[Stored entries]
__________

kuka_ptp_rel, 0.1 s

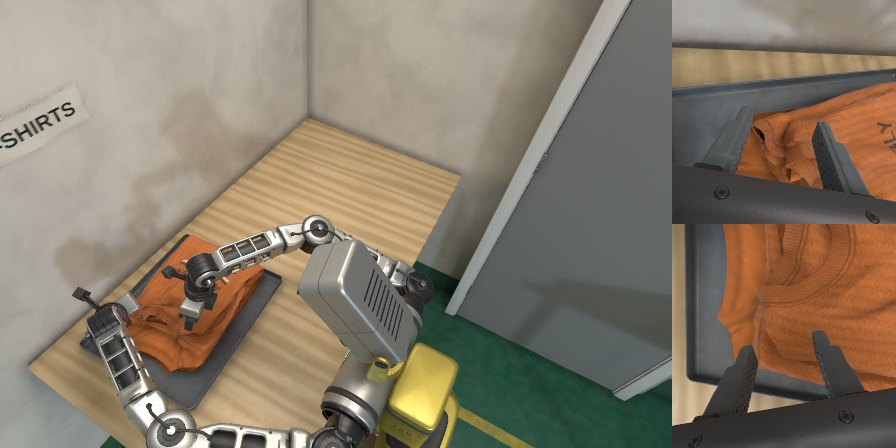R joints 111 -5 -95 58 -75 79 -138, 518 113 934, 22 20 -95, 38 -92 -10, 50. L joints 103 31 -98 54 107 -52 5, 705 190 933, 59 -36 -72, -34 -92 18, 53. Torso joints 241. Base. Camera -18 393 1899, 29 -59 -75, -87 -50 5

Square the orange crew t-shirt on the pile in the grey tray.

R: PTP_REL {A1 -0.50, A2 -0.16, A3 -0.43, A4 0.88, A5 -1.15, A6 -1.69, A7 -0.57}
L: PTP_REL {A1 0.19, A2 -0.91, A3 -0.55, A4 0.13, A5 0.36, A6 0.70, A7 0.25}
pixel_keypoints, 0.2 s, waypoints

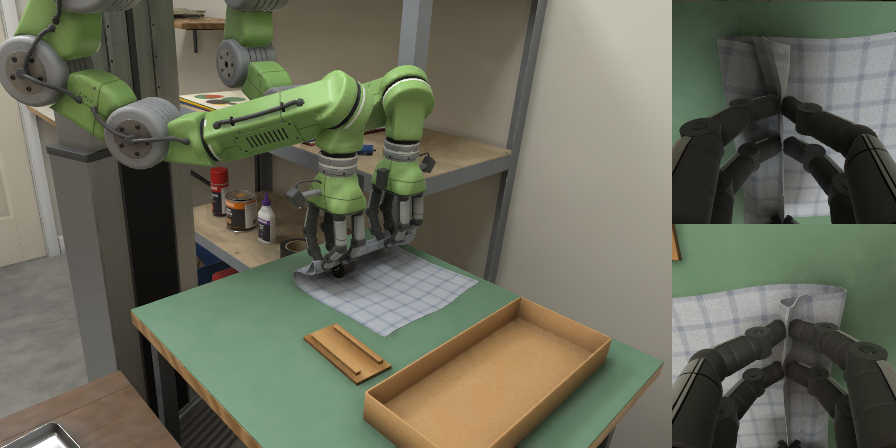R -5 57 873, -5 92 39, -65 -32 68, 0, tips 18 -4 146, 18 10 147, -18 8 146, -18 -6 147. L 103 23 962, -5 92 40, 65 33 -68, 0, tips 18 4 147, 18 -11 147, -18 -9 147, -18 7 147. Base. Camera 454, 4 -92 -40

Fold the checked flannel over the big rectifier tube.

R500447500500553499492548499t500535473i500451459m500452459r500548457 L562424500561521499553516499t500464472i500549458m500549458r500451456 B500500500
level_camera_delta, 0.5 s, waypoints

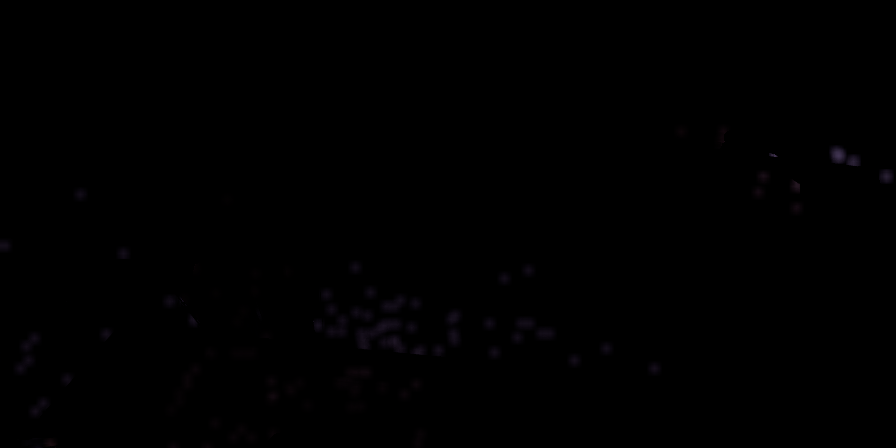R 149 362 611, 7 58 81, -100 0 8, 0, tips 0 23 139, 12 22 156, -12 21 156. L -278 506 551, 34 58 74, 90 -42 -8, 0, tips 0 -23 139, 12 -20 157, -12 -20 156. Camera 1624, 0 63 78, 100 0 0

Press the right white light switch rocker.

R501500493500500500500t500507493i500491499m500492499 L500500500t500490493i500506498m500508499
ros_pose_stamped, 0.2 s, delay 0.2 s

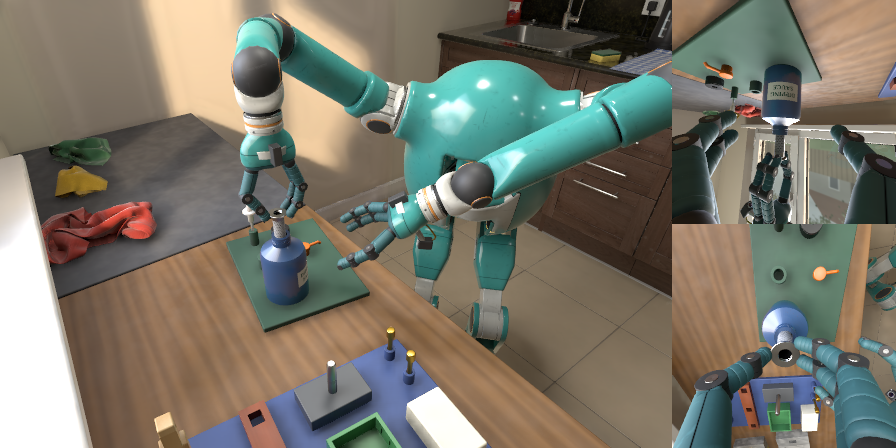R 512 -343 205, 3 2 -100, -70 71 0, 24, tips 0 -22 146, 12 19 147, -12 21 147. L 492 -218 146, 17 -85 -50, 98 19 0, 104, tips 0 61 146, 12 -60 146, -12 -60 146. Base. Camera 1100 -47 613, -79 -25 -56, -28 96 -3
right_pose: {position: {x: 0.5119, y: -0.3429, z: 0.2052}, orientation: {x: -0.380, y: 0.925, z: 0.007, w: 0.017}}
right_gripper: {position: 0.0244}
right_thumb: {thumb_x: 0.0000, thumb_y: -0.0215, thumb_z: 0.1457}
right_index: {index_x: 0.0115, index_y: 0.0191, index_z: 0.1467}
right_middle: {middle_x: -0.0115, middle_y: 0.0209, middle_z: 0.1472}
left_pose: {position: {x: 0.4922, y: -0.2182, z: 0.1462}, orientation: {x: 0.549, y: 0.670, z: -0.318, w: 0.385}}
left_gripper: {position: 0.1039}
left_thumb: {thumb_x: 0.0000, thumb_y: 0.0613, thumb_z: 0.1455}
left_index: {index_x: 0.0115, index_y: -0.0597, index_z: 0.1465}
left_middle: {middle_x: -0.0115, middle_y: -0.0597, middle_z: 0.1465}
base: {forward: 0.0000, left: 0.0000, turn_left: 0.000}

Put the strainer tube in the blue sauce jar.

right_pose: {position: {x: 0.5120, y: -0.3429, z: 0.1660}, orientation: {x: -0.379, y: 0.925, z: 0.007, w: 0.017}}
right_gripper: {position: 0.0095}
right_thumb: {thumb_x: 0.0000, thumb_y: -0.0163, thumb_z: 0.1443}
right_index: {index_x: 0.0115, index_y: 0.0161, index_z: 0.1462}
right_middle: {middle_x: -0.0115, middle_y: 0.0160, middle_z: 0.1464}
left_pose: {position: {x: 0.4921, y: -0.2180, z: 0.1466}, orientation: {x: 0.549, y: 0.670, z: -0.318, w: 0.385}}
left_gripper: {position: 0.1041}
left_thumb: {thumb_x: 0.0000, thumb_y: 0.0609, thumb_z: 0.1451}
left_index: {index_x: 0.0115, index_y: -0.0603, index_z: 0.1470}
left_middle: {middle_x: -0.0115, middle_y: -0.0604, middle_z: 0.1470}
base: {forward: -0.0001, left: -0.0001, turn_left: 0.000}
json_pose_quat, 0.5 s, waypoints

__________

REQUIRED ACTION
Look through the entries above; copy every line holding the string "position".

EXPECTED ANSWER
right_pose: {position: {x: 0.5119, y: -0.3429, z: 0.2052}, orientation: {x: -0.380, y: 0.925, z: 0.007, w: 0.017}}
right_gripper: {position: 0.0244}
left_pose: {position: {x: 0.4922, y: -0.2182, z: 0.1462}, orientation: {x: 0.549, y: 0.670, z: -0.318, w: 0.385}}
left_gripper: {position: 0.1039}
right_pose: {position: {x: 0.5120, y: -0.3429, z: 0.1660}, orientation: {x: -0.379, y: 0.925, z: 0.007, w: 0.017}}
right_gripper: {position: 0.0095}
left_pose: {position: {x: 0.4921, y: -0.2180, z: 0.1466}, orientation: {x: 0.549, y: 0.670, z: -0.318, w: 0.385}}
left_gripper: {position: 0.1041}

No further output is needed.